Please, if this post was useful, leave your kudos and mark it as solved.
RaphaelL
Kind of a big deal
Kind of a big deal

As mentionned by alemabrahao , try disabling 802.11r. What is the security on this SSID ? WPA2-PSK or WPA2-Enterprise ?

BaskaranGanesan
Getting noticed

Tried disabling the 802.11r and tried client balancing disable,  Enable manually RXSOP to -79 dbm, it works for a while, and bouncing issue.   

 

Currently enabled with WPA3 i

Paccers
Building a reputation

Recommend not to play with RxSOP settings unless you really know what you're tweaking for your environment, easy to cause unintended client disconnects with that (hence Meraki's big warning in that section)

BaskaranGanesan
Getting noticed

Working with the Meraki TAC person on RXSOP, but we are still experiencing same issue 

stgonzo
Getting noticed

Are the APs on firmware 31.1.6?  Version 31.1.7 has some fixes for this type of issue, it has now gone to stable release

 

If you look at the connection logs, do you see failed connections because of reason "reserved"

 

stgonzo_0-1746035094535.png

 

PhilipDAth
Kind of a big deal
Kind of a big deal

What does wireless health say?

What does the roaming log for the client say in the Meraki Dashboard?

BaskaranGanesan
Getting noticed

Roaming Reasons (Intel)

"AP recommended the client roam to another AP, as part of AP Steering. 802.11v is the Wireless Network Management standard, allowing clients to be directed for load balancing and improving the performance of poorly connected clients." 

 

Getting above reason on the timeline logs the reason for roaming.

Meraki Health Broad Show good.  

Brash
Kind of a big deal
Kind of a big deal

Sounds like the client is being actively rebalanced by client balancing.

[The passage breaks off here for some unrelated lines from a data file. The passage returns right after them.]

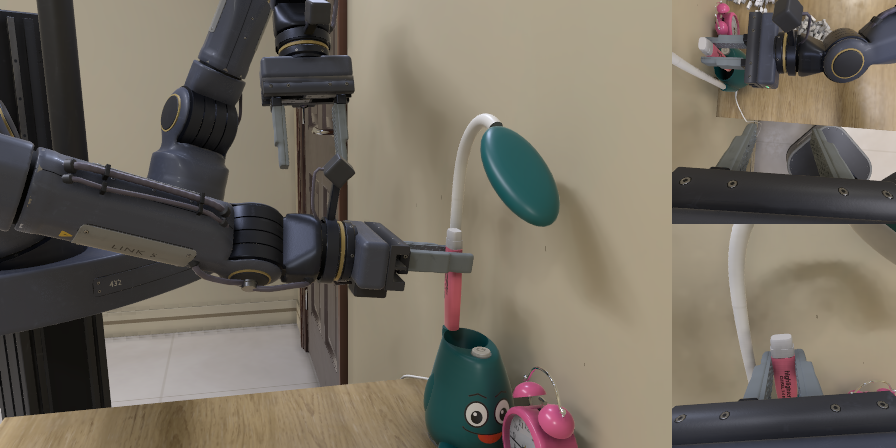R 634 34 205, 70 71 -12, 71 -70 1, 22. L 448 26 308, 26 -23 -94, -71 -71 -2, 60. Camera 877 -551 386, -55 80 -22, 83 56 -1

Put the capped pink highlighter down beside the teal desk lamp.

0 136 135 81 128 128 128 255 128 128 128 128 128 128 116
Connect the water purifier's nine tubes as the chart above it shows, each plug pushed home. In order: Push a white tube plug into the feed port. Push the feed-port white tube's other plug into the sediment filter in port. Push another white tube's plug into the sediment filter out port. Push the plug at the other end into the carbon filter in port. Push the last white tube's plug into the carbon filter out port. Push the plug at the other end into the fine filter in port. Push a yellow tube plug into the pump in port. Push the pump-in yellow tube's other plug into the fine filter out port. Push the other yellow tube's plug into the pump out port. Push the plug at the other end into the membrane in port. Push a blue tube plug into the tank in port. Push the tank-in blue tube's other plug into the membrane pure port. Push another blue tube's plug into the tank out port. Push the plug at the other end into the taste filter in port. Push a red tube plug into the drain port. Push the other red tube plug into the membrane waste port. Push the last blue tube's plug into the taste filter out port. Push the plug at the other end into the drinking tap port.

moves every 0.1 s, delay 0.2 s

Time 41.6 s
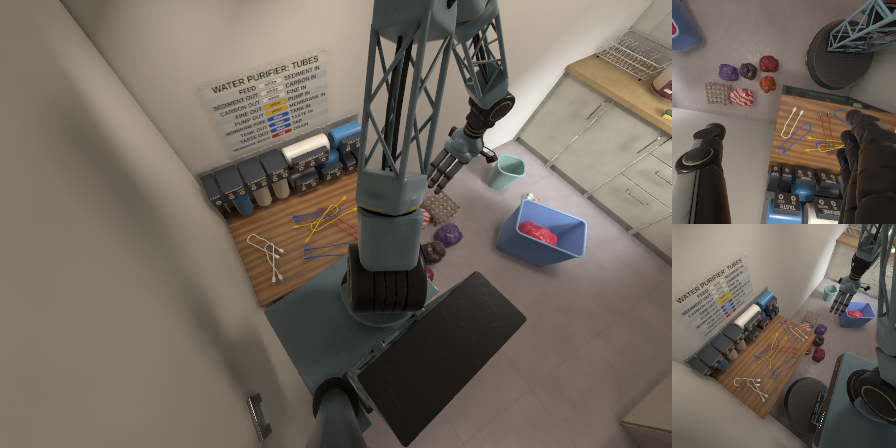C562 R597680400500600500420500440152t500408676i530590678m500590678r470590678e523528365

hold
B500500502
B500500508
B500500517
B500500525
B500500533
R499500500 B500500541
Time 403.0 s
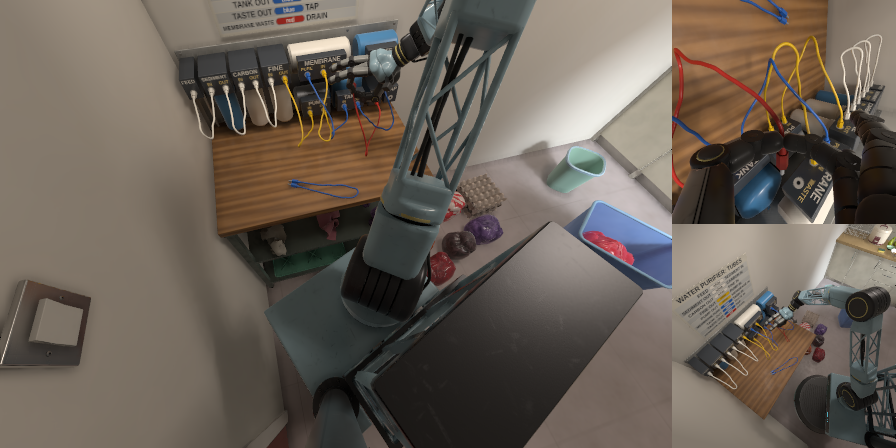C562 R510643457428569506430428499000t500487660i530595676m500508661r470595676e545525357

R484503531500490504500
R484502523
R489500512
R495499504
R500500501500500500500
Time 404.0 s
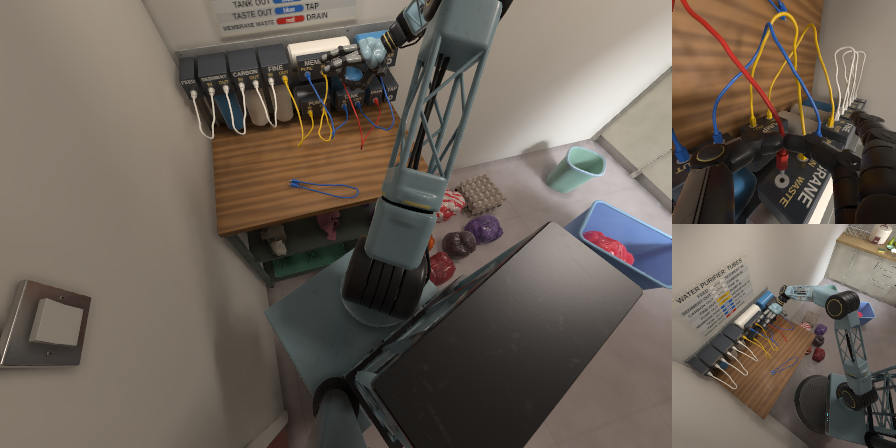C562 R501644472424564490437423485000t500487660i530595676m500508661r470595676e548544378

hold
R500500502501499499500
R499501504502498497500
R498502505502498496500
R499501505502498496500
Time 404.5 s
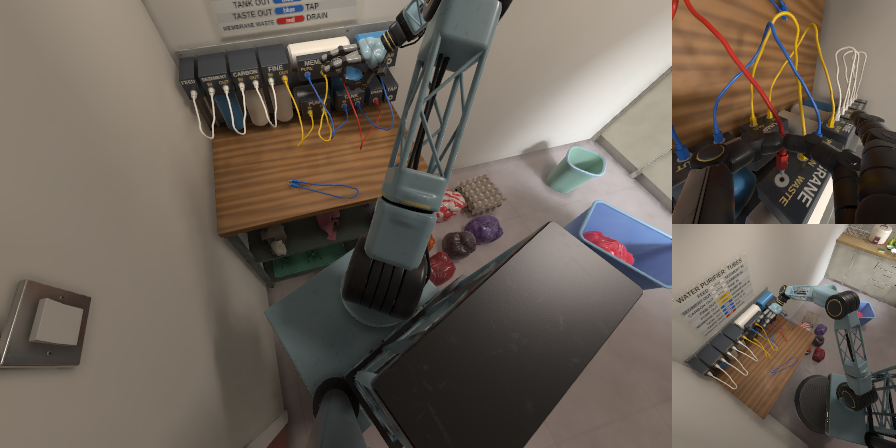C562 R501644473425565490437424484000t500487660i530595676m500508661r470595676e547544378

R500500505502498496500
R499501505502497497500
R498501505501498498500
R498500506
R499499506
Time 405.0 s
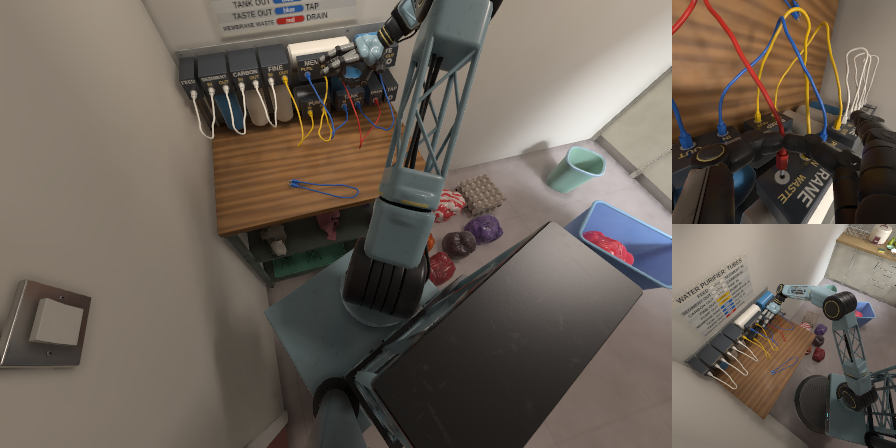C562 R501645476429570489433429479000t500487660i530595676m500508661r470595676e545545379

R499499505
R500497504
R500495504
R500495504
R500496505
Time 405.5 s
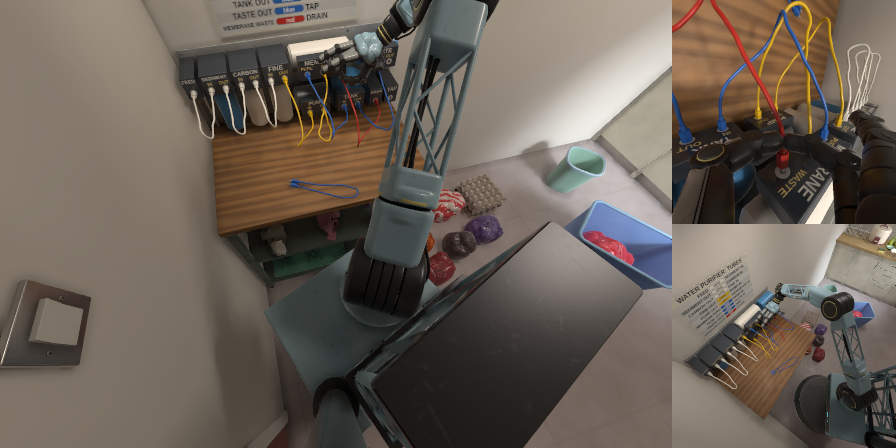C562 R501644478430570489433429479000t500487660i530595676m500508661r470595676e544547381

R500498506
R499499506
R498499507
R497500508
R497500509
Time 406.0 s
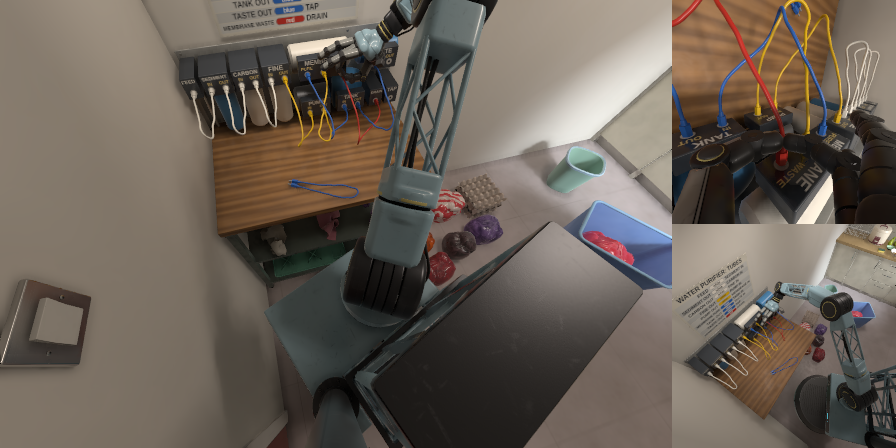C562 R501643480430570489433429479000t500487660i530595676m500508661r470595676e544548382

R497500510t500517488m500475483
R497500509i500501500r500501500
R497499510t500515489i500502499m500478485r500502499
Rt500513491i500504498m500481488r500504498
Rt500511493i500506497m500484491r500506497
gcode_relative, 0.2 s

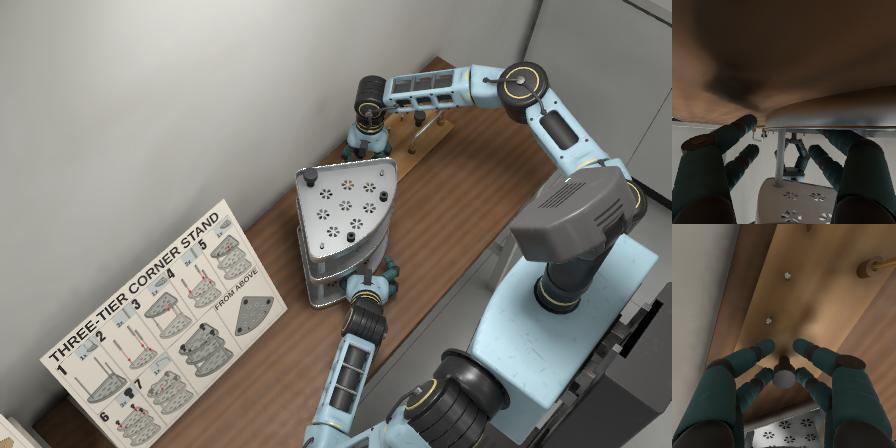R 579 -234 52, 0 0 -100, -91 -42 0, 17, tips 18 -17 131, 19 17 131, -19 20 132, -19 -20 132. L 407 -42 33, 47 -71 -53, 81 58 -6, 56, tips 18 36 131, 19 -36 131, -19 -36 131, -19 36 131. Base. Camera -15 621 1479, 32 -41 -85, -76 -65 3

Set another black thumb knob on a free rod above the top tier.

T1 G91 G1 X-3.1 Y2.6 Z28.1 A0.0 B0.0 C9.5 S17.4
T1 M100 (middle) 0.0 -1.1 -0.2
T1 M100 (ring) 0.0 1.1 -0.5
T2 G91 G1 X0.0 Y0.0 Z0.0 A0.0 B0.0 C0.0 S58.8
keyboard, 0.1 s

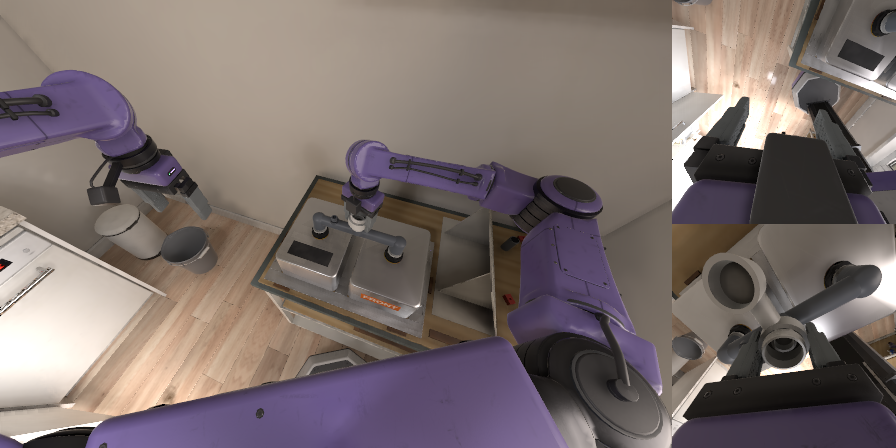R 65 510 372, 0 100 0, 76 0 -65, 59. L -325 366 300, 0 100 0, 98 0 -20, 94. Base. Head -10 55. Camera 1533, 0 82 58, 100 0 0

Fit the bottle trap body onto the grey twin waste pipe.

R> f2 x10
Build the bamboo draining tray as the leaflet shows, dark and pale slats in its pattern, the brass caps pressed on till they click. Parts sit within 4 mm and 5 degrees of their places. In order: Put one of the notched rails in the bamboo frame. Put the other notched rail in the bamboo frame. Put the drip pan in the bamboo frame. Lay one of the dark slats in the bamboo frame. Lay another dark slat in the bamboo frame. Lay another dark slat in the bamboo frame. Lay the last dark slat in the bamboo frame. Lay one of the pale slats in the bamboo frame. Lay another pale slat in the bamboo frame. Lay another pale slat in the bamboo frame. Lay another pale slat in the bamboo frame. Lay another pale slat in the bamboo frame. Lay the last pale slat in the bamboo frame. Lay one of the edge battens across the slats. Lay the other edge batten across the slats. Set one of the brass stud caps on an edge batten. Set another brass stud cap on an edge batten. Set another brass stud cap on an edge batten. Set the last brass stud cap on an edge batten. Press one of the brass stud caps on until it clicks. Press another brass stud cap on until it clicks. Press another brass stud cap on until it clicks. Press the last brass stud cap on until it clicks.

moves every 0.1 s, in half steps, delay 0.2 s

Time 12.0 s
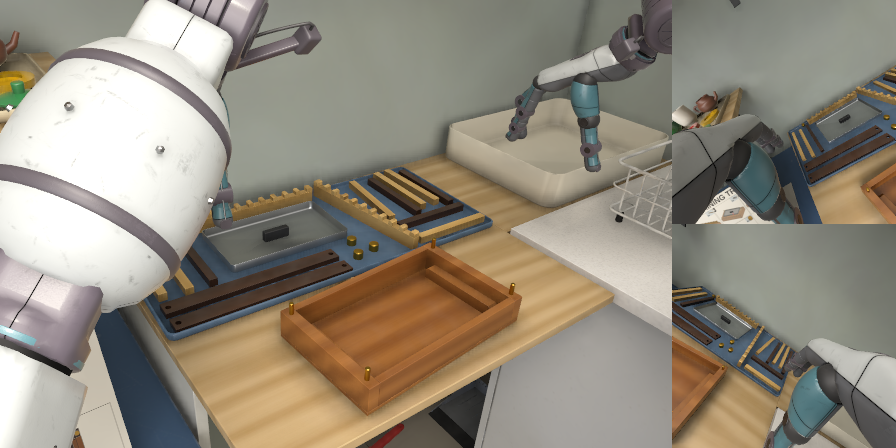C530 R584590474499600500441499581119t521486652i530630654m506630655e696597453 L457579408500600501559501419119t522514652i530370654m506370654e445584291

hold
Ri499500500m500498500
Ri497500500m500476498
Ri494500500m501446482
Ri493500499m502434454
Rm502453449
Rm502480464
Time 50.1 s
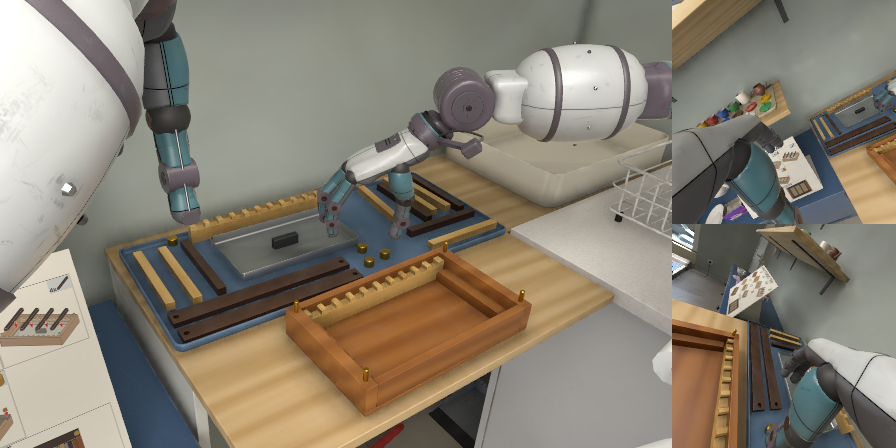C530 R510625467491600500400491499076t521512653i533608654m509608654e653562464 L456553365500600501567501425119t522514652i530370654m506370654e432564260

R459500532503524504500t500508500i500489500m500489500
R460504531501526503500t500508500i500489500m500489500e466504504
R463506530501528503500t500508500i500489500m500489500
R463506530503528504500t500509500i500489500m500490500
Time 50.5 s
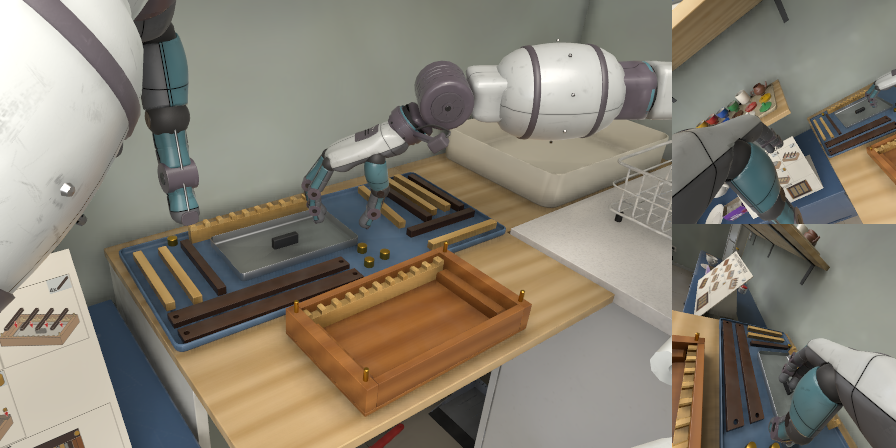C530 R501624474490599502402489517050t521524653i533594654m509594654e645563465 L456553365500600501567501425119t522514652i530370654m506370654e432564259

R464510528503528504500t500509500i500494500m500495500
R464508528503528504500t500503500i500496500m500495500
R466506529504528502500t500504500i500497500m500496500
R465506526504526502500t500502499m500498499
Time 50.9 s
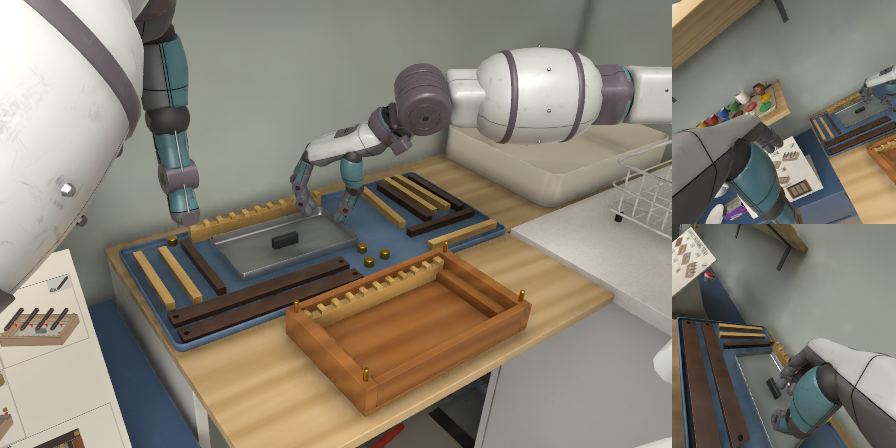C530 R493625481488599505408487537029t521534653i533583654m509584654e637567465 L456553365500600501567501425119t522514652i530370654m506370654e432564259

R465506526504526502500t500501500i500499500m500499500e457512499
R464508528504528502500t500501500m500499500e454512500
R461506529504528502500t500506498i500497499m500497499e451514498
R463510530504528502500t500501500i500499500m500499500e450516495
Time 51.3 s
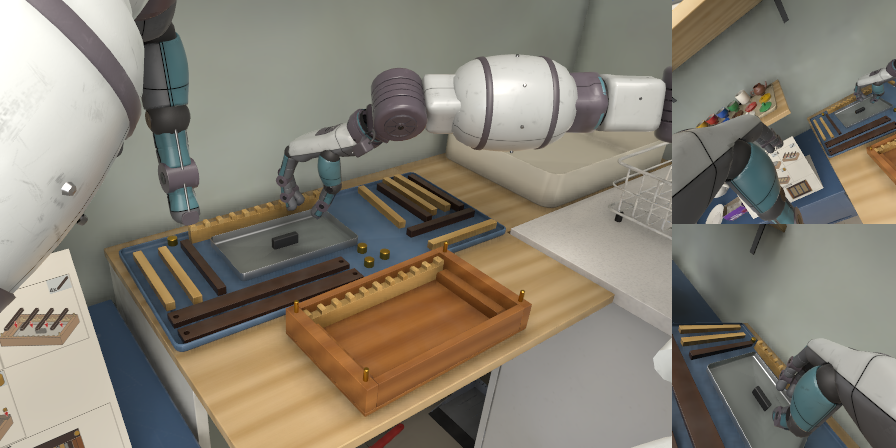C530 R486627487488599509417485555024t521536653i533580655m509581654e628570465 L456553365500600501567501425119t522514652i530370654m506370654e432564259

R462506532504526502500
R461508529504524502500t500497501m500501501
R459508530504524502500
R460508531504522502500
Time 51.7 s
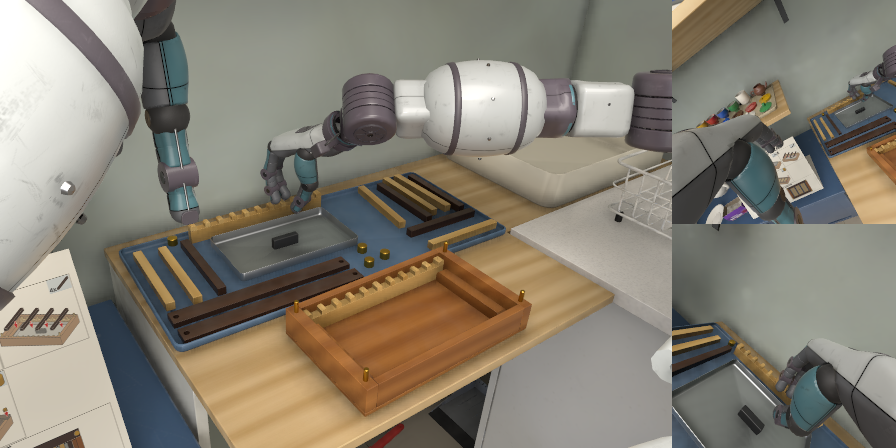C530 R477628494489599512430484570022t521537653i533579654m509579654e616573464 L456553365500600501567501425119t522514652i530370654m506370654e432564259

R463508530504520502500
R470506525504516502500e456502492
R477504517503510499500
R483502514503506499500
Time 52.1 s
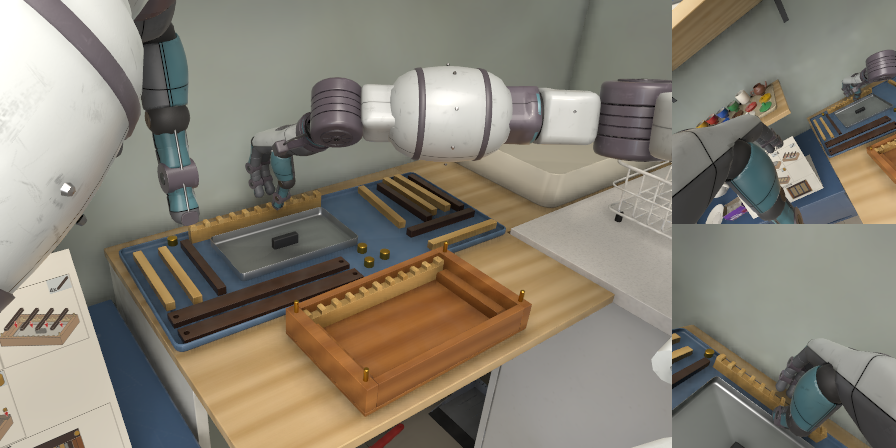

You can trial turning it off in the RF profile. I've had some success disabling it in some networks, particularly dense environments with a lot of AP overlap.

 

Otherwise, if it's only some specific clients impacted, ensure WiFi drivers/firmware is up to date on those clients.

BaskaranGanesan
Getting noticed

Currently, its client balance is shut down. Still, we are experiencing roaming clients disconnecting. tried maximum of work around,  

BaskaranGanesan
Getting noticed

Does anyone have the CW916I model installed in their environment?  

stgonzo
Getting noticed

Do you mean 9176i, I have some and having similar issues

BaskaranGanesan
Getting noticed

yes , i have both 9176i and CW9166I

BaskaranGanesan
Getting noticed

any suggetion from meraki to fix the issue 

stgonzo
Getting noticed

They checked configuration and suggested upgrading to firmware 31.1.7, but this hasn't resolved the issue unfortunately

BaskaranGanesan
Getting noticed

It looks like we are having an issue with the CW product. It tough time 

stgonzo
Getting noticed

It is tough, I think this is a firmware issue causing some problems with 6GHz, I have some Wi-Fi 6 Meraki APs on this network that work fine with no issues, it it the Wi-Fi 6E and Wi-Fi 7 APs that seem to disconnect client devices.  The Wi-Fi 6E devices were on firmware 30.7.1 previously and had the issue then, the low number of those APs didn't impact too many users.  I think I will try to disable the SSID on 6GHz to see how it runs, hopefully a future firmware will resolve the issue

BaskaranGanesan
Getting noticed

Yes, I completely agree with the suggestion. When I disable the 6 GHz, it works fine. 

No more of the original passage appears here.